Beliefnet
Fresh Living

mykayak.jpgI was having my usual vacation-planning tizzy. I have no dependents or partner, which makes planning both harder and easier. The world is open. And, the world is open. A friend sent me a bunch of links based on my vacation criteria:

– yoga classes

– a place to swim

– nature

– time and space to write

– good, clean food

– safe to be alone

– affordable

One of the links jumped off the screen and practically waved: Hollyhock, a 26-year-old holistic reatreat center in Canada, off the coast of Vancouver. The edge of the earth. But the photos looked beautiful. All criteria were met. The people on the phone were friendly, if a little clueless about guiding me there.
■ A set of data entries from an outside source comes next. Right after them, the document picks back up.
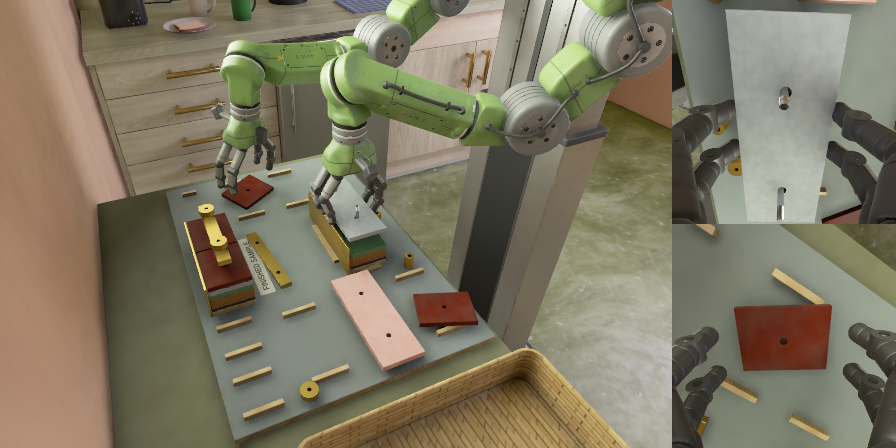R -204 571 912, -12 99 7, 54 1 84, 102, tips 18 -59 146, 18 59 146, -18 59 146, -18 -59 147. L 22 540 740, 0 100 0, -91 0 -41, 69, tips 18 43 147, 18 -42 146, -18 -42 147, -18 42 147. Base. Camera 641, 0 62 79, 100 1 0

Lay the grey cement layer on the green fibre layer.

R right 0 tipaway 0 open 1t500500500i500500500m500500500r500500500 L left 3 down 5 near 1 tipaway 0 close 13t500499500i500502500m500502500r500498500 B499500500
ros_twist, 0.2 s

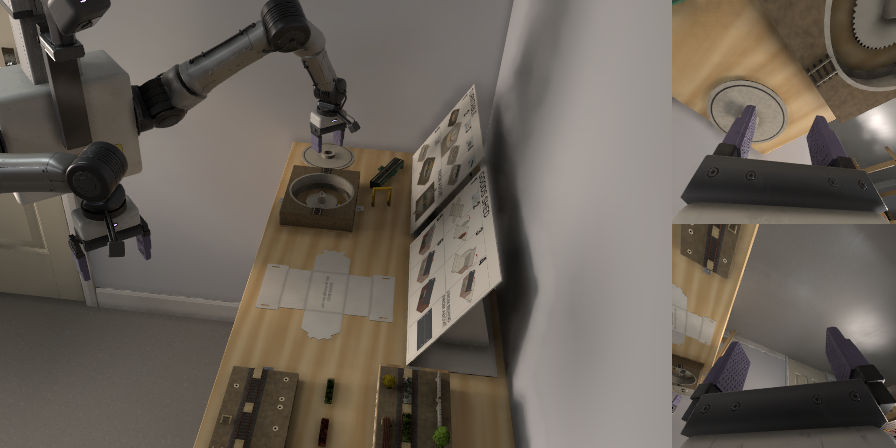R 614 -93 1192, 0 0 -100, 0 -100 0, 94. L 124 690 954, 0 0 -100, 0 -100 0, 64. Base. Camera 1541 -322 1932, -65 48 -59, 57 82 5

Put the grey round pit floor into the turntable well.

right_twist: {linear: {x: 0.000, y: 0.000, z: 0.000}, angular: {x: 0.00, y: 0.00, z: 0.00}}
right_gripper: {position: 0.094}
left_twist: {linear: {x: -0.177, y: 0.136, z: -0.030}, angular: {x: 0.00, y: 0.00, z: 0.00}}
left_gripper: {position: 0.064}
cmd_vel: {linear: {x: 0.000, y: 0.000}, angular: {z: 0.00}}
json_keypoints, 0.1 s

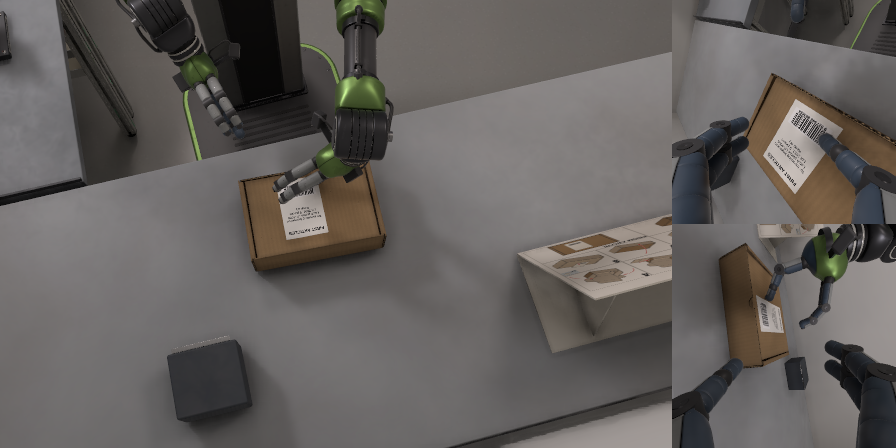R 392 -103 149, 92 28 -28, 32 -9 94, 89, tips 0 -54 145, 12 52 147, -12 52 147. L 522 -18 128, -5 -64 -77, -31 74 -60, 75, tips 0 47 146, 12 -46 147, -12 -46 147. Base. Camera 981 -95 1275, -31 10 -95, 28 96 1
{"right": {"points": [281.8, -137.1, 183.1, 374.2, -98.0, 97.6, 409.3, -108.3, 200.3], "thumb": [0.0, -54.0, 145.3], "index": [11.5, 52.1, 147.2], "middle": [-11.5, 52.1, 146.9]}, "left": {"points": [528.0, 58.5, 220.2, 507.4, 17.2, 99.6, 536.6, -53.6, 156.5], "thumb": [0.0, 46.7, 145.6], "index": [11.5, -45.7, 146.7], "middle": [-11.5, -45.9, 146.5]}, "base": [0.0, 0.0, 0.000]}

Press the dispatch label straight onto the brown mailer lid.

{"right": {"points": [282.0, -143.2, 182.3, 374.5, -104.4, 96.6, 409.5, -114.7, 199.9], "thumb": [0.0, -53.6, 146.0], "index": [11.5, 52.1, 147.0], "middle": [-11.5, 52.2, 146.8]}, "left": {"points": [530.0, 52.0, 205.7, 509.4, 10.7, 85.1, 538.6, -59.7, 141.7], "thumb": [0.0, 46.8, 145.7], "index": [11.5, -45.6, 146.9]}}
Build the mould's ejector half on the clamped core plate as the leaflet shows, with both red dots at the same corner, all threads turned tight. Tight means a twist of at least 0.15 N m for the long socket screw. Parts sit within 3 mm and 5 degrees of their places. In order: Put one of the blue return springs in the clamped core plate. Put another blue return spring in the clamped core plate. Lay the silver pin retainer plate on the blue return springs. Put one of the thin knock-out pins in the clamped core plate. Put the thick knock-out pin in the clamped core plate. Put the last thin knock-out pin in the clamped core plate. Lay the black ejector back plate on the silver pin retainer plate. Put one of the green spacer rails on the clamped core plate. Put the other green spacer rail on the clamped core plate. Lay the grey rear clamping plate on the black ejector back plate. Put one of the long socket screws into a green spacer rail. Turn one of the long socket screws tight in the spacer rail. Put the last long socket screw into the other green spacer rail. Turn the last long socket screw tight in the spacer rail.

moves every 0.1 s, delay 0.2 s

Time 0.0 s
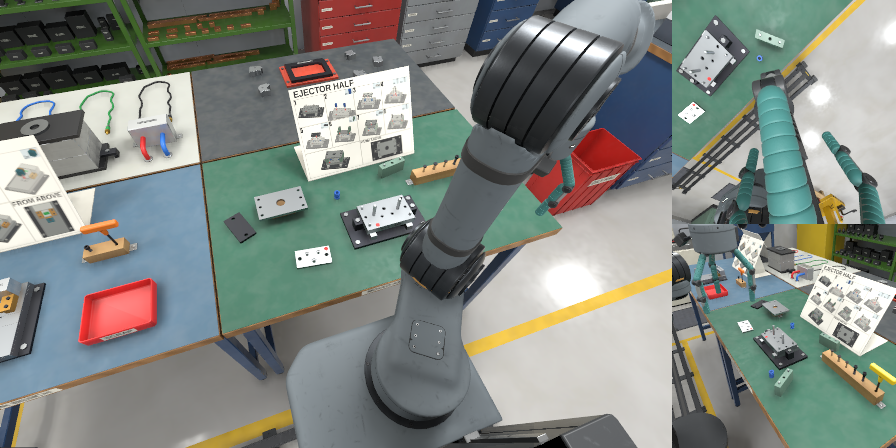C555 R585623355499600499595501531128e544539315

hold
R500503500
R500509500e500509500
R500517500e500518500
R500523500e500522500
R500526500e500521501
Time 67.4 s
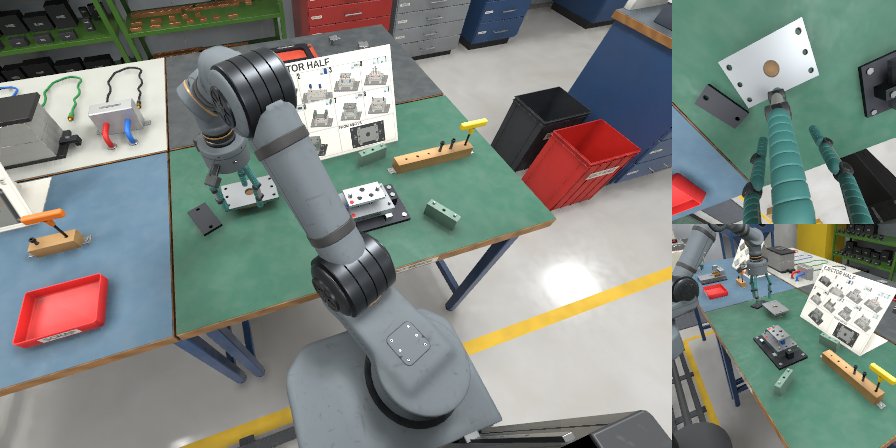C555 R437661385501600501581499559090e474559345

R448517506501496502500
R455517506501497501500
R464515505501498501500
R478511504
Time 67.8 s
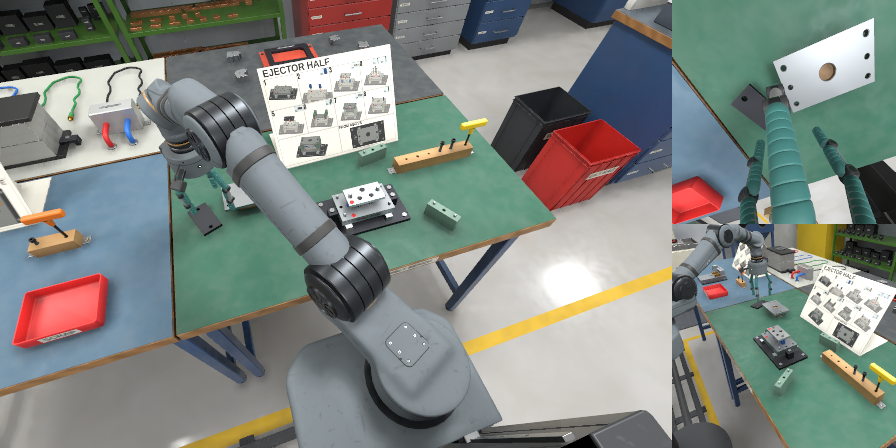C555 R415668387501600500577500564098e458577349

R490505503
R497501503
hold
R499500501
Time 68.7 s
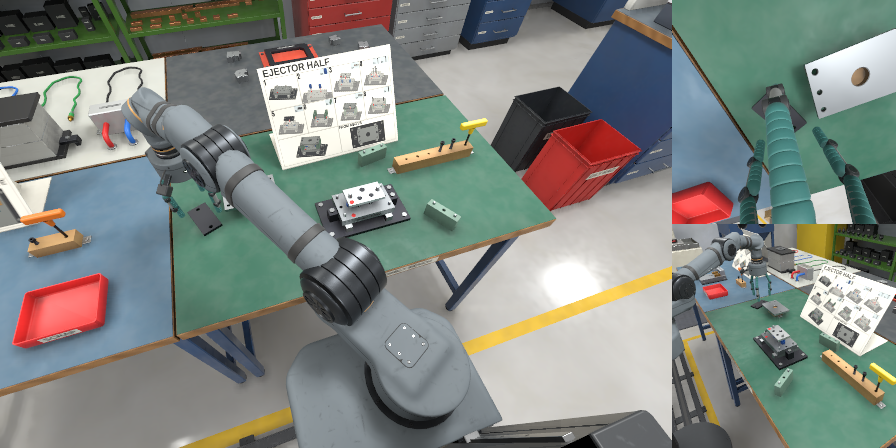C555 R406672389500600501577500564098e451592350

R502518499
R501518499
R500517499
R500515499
And they had those cute Canadian accents. The kind where you can’t tell they’re Canadian until the last little swoop of a sentence, and of course the infamous, “Eh?”
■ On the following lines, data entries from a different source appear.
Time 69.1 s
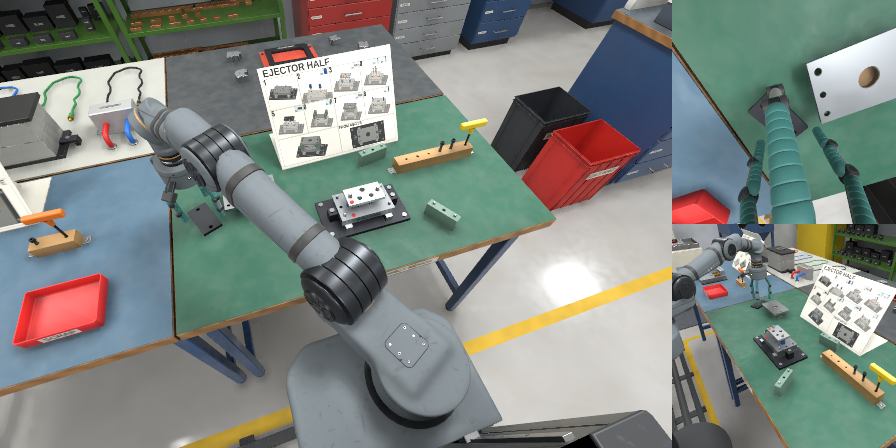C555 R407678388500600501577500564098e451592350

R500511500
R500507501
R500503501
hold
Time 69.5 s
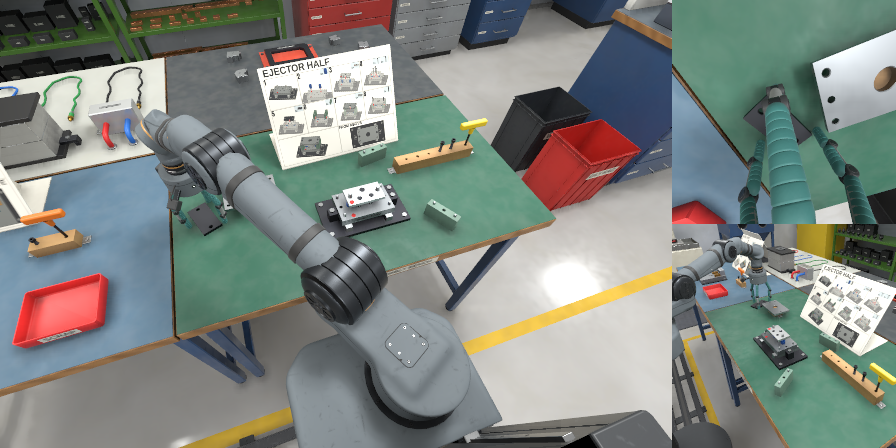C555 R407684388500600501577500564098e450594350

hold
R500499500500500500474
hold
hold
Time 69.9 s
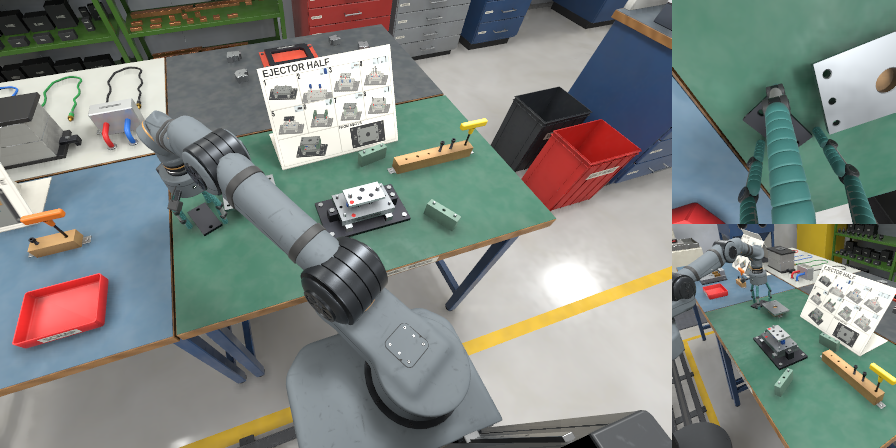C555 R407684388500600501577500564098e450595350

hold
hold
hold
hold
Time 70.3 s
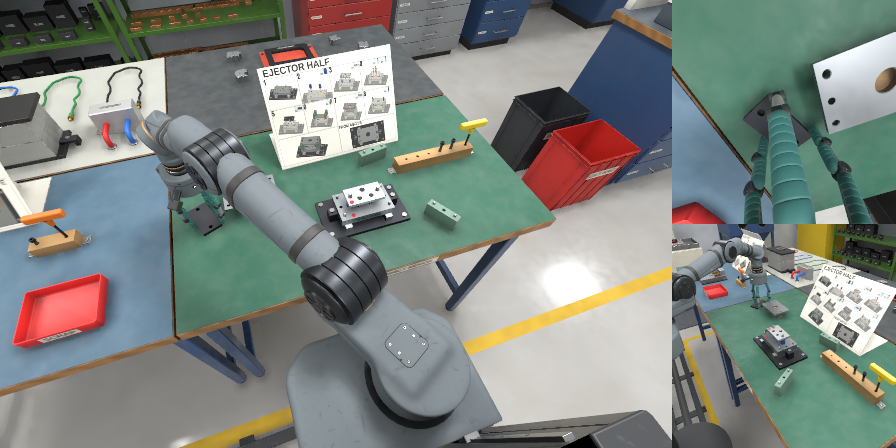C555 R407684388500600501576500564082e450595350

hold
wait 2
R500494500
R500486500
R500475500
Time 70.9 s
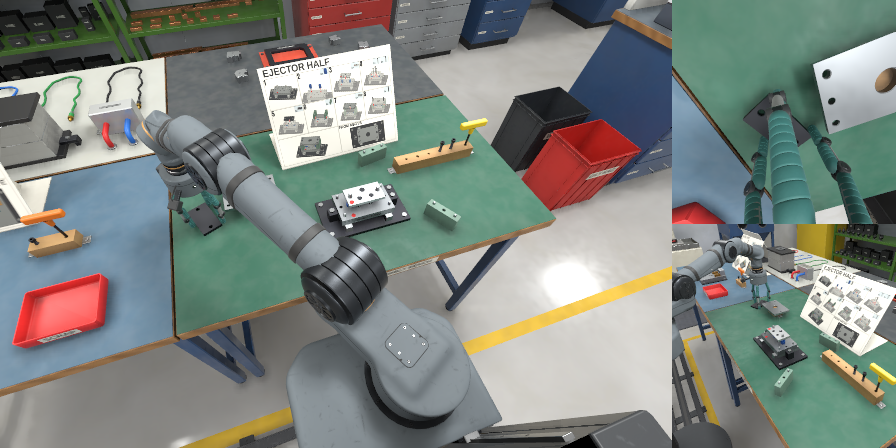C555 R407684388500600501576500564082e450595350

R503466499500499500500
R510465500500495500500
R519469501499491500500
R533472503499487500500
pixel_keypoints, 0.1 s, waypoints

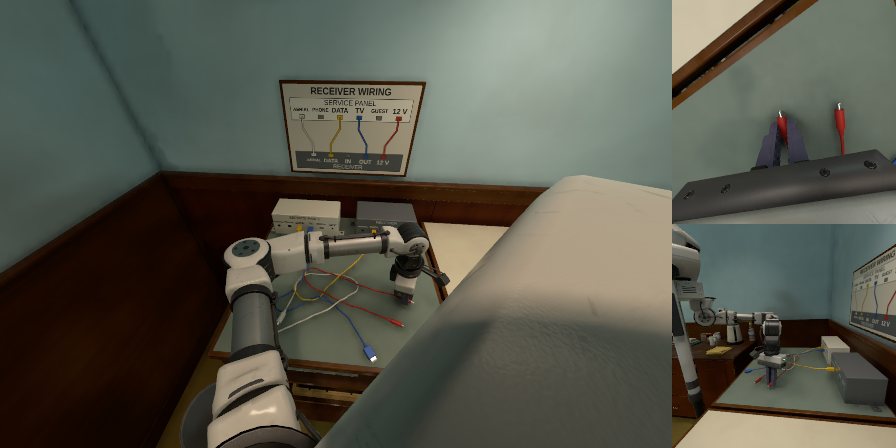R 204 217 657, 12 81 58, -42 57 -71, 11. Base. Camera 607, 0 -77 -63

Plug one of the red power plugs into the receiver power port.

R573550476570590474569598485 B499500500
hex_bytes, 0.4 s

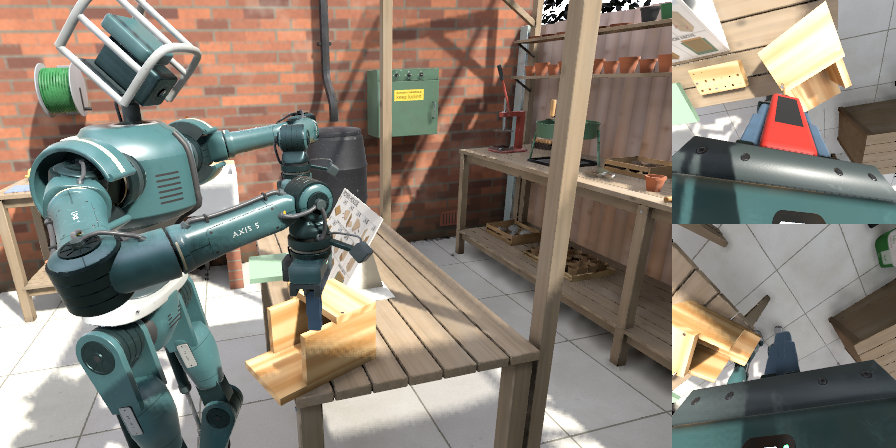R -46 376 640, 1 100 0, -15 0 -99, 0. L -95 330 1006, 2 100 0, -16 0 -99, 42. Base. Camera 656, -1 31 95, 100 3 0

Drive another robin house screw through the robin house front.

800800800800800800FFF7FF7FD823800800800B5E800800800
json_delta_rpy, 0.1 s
If I had realized going in that it would require two planes, two cab rides, two ferries, and a shuttle, I might have balked, but I didn’t and I am so glad. My second ferry pulled up to the lush Cortes Island after 14 hours of travel 45 minutes late, but thankfully the Hollyhock shuttle waited. I had a pleasant ride with a naturalist named Brian who drives around actors on Vancouver film shoots when he’s not pointing out the Milky Way in the warm months. First thing I saw when we pulled in was a deer muching on the new compost pile. Someone had saved a plate of dinner for me–a healthy array of veggies and grains with my name stuck on it. Yum. And the view. Oh, the view. No cars, no sirens, no buildings, no so many things. Just water, trees, mountains as far as my eye could scan.

After sleeping in my perfectly comfy bottom bunk (you can book grander accomodations or stay in a tent) I woke to dash to 7 am yoga, padding along soft, piney paths, marveling at the lack of concrete. Still in mind-racey NYC mode. 
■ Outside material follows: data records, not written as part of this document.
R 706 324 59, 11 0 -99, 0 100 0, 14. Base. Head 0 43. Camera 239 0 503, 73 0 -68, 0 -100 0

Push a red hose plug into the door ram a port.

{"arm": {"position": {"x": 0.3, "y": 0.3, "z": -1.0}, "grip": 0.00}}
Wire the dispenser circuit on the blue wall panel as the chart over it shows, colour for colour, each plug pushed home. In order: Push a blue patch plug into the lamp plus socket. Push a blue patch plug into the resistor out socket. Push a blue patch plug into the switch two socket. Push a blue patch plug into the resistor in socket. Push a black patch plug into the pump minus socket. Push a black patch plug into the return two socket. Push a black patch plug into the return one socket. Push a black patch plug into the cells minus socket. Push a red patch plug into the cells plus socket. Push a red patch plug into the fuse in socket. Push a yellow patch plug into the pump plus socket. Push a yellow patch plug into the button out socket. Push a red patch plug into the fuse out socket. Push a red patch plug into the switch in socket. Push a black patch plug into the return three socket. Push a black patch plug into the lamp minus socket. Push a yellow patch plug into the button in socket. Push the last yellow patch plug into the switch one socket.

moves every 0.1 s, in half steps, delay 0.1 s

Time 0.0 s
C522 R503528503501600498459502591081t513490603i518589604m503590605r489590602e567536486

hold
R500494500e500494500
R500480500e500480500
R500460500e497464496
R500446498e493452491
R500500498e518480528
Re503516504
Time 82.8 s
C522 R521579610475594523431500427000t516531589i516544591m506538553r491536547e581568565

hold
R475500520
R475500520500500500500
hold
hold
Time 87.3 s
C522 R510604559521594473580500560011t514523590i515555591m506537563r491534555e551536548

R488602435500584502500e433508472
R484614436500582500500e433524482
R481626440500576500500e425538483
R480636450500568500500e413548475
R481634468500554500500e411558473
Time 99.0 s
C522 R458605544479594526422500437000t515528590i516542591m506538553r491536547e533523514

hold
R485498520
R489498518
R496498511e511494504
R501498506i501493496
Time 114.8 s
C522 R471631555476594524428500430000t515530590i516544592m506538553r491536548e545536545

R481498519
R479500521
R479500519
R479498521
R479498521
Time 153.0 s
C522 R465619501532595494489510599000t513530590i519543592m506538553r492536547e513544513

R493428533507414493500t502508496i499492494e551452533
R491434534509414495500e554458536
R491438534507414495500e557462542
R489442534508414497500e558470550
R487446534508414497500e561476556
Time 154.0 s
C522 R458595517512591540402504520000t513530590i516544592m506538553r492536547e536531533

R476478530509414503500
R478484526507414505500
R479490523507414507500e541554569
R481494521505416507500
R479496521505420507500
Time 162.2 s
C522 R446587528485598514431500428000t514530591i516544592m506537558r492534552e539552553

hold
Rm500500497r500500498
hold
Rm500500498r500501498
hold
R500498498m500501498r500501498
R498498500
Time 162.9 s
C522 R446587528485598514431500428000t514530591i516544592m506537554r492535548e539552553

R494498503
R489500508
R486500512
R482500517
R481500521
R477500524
It took yoga and then breakfast and a hot tub with panoramic views and lush lavender bushes and a dip in the cold, thrilling water for my brain to begin to think about unwinding. It was the purple starfish that did it. Walking along the shore, I spotted the first one. “Hello! You’re a bright purple starfish! Purple! Starfish! Are you alive?” I suddenly kicked into a non-Zen worry. But watched, and watched. And slowly, slowly I could see one of its star legs (?) move. Barely perceptible. But certain. Whew. And wow. I walked on to find many more of them, some with little trails showing how far they had motored across the sand on their tiny suctioncups.

I saw hawks. I ate food grown in the lovely garden. I got a delicious massage. I re-taught myself how to do nothing, which is much harder than I remembered. “I’ve been watching you for pointers,” I said to a woman who was clearly luxuriating in the nothingness by the ocean each day, reading, iPod-ing, just staring at the sea. She smiled. “Yes, I’m here to do a lot of nothing.”

I booked a sailing cruise around the islands and saw seals lolling and a bald eagle perched. I stuffed fresh mint from the tea bar into my water bottle, talked to really interesting people–the group shifted midway through from mellow Joan Borysenko workshoppers about my mom’s age to younger folks at the cutting edge of sustainability, storytelling, and building community for an invite-only gathering. Coincidences and synchronicities abounded–my dorm-mate just moved to the block I lived on for seven years. I sat with people at breakfast whose son consults for my company, and many, many more of those “Oh, wow, that’s really weird” moments.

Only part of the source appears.